The primitive-by-primitive companion to the London keynote platform layer. Jess and Lance walk through the mental model (Agent / Environment / Session / Events), the four event categories (User / Agent / Session / Span), two live demos (Pascal — single-session JIT grocery analytics; Boss Agent — outcomes-driven AGI-Pilled CEO dashboard with multi-agent + outer-loop refinement), and the practical on-ramps (the /cloud-API skill built into Claude Code; CLI for YAML configs and programmatic session capture; the Cookbook; the Quick Start interactive walkthrough). Reinforces the keynote framing: the bottleneck is no longer intelligence — it’s infrastructure. Pre-launch research showed 1 in 3 developers struggled with context management, ~50% cited infra as their #1 production blocker, and a majority were running agents with no formal observability.
Key Takeaways
- The AI exponential changes what we delegate. Old delegation pattern: a single component / debug a flaky test suite — minutes to an hour of focus work, heavy steering. New pattern: agents run overnight while you sleep — wake up to a closed linear backlog. Near-future: multi-agent coordinated teams running quarter-long workstreams (e.g., a full M&A pipeline end-to-end).
- As tasks evolve from prompts to hours-and-days of work, scaffolding alone is insufficient — you need a true agentic runtime. Jess + Lance position Managed Agents as exactly that runtime.
- Two production problems Managed Agents solves: reliability + security.
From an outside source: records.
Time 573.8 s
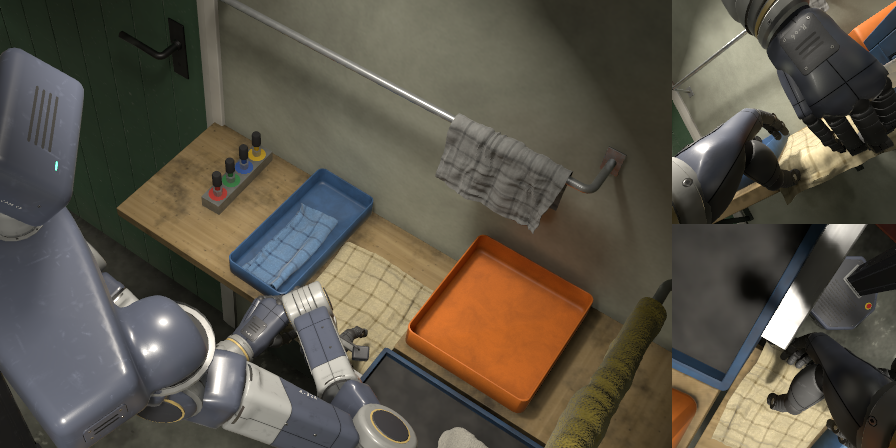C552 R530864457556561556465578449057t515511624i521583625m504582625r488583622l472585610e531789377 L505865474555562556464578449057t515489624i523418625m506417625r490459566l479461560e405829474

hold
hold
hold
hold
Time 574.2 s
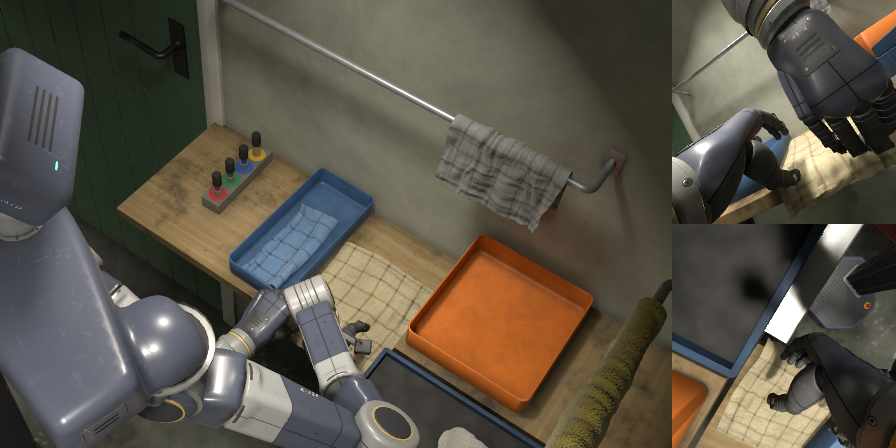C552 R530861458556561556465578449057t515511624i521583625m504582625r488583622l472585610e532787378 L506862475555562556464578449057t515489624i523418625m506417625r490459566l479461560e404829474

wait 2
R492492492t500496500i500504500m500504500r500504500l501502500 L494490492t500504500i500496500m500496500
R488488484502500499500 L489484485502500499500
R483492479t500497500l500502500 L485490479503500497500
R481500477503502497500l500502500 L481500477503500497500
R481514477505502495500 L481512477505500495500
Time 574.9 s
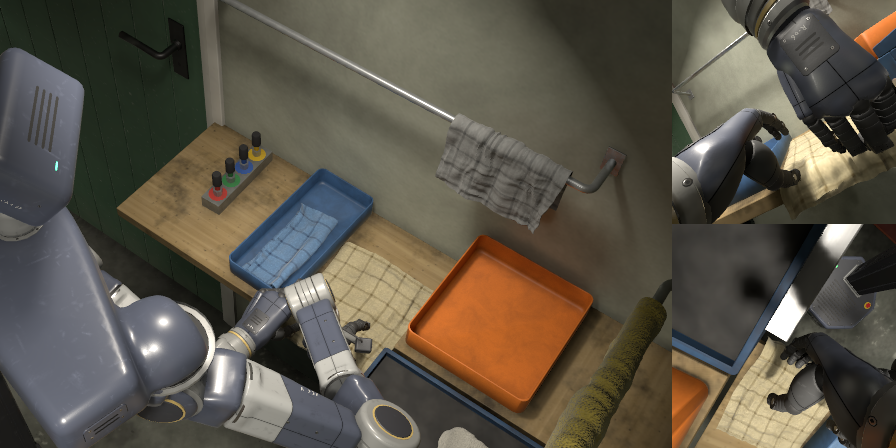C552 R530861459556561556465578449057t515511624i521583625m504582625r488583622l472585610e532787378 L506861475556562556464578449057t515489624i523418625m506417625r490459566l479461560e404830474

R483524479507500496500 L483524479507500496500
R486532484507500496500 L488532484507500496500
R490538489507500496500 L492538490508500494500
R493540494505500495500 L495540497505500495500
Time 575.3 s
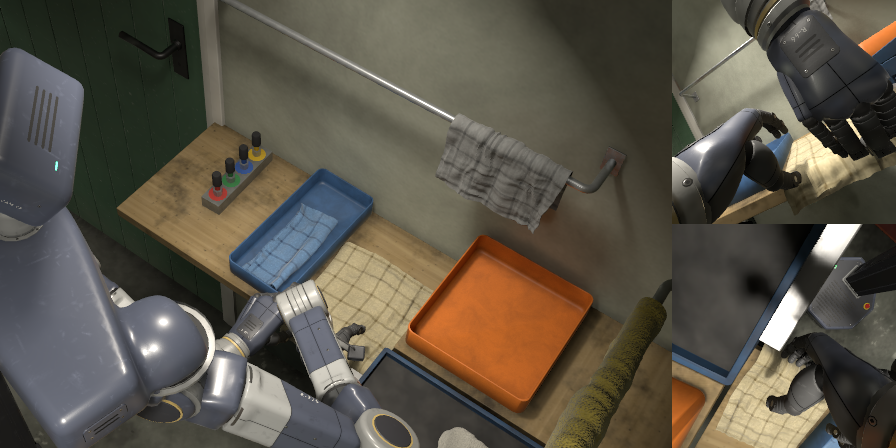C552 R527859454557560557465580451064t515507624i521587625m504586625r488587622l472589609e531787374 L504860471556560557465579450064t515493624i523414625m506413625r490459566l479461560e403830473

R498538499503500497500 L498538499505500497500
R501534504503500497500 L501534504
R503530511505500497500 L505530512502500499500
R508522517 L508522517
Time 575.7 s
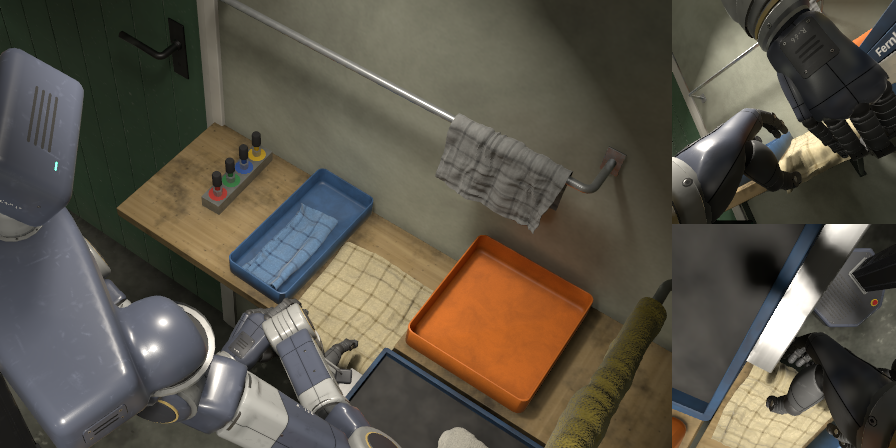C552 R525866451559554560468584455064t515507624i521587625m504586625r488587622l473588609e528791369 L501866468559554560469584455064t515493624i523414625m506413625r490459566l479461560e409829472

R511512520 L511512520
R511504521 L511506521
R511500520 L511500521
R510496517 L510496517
Long-horizon agents have to be reliable across hours / weeks / days and secure (credentials, access boundaries, human-in-the-loop checkpoints).
- New interaction modes for long-horizon agents. Outcome-oriented tasks (specify a rubric instead of a turn-by-turn script). Start + resume (“the most human-like interaction pattern — nothing more human than procrastination”).
- Three crisis points from pre-launch research. (1) ~1/3 of devs struggled with context management — when context helps vs distracts. (2) ~50% cited credential management / security / access / human-in-the-loop as their #1 production blocker. (3) Majority were running agents without formal observability — “agents running off probabilistic outputs with no way to know if they’re doing something good.”
- Managed Agents = harness + foundational building blocks + observability. Tool permissioning, tool execution, automatic context management, checkpointing, retries — bundled. Rich console observability layered on top.
- Mental model — the four objects. Agent (model + prompt + tools + skills configuration) → Environment (networking, packages, code-write surface) → Session (an execution; carries resources like git repos + an Outcome rubric) → Events (the observability stream, four categories below).
- Event topology — four categories. User events (steer, guide, interrupt, define exit criteria). Agent events (tools invoked, context compactions, delegations). Session events (lifecycle — running, idle, waiting). Span events (broader instrumentation that groups related events).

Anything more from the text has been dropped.